My only note on this movie is “hot fucking garbage bullshit,” which feels pretty mild considering the deep level of annoyance I felt after watching this movie. At its core, Patient Seventeen is a mild mannered Ancient Aliens level documentary that purports to both sides its way through discussion of alien tech being found in human bodies. Instead it just listens to the words of quack doctors and biased figures and pretends to have found its way to enlightenment. It’s frustrating, subpar and should be avoided at all costs.
Blade Runner 2049
Maybe I should stop watching male led movies about creation. They always treat women like disposable objects. Between this and mother!, the year is an exhausted cacophony of the brutality of womens bodies in the hands of male creators.
Blade Runner 2049 feels like a movie ass movie. It breathes its grimey neon wasteland but it’s all borrowed imagery used in service of a story that spends a lot of time going nowhere. It’s Blade Runner, yes, using its corpse for a robot threesome. It’s motherhood represented in giant sex statues in a radioactive desert surrounding a hive of bees, a woman getting stabbed in the womb while her creator kisses her dying corpse because why not. It’s a movie that is so deeply hooked on its own bioessentialism that it builds a story on the dessicated remains of the series female lead, and tries to convince us that the most efficient way to create Replicants would be through “natural” reproduction.
Any goodwill this movie may have was lost in its gargantuan run time and its blank faced hero. Ryan Gosling is a deeply creepy performer to me, the kind of guy who looks like he might have a collection of womens toenails buried in a closet, and attempting to find him compelling for 2 and a half hours is virtually impossible.
I know I’m supposed to hate Robert Pattinson’s sociopathic creep. I know that he’s supposed to be repulsive. I know that Good Time is gross and repulsive for 99 straight minutes cause like life is raw and gritty and repulsive. I know that the movie is making a point about how all of the people in it who seem to get the short end of the stick are African American or immigrants while our lead seems to get away with everything. But I haven’t come closer to walking out of a movie than when his character tried to fuck a 13 year old. And I still wish I had.

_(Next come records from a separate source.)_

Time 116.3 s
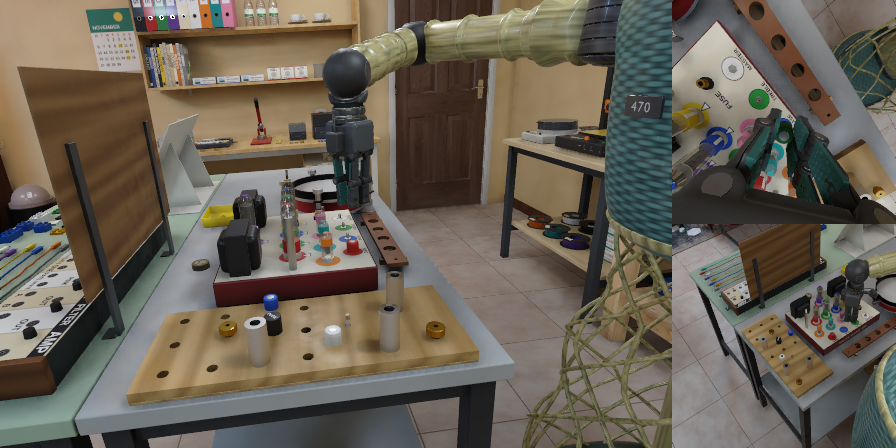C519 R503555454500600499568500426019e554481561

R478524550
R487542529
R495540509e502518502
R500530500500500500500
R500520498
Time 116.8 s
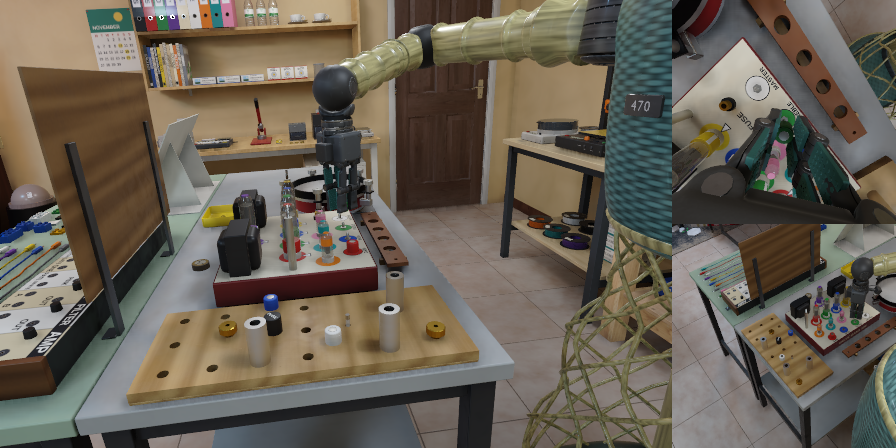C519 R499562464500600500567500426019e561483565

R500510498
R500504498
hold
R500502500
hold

The Killing of a Sacred Deer
Getting mad at The Killing of a Sacred Deer feels like being mad about television in another dimension. The movie has consistent acting performances from known performers and is shot well, it’s just off.
The entire movie feels like Colin Farrell is performing under duress from a man slightly off camera with a loaded gun. He is a man held hostage, under the looming threat of robotic dialogue and singularly vapid conversations about watch bands. This movie is exceedingly tedious, cold white hallways and discussions of a young girls menstruation punctuated by, well, nothing.
Perhaps the movies most egregious act is that by forming a relationship between the antagonist Martin and Colin Farrell’s newly menstruating daughter (no really they mention it so many times), they turn an act of near Biblical revenge into its own form of sexual violence, perpetrated in a world where women seem to exclusively deal with men through shitty sex deals.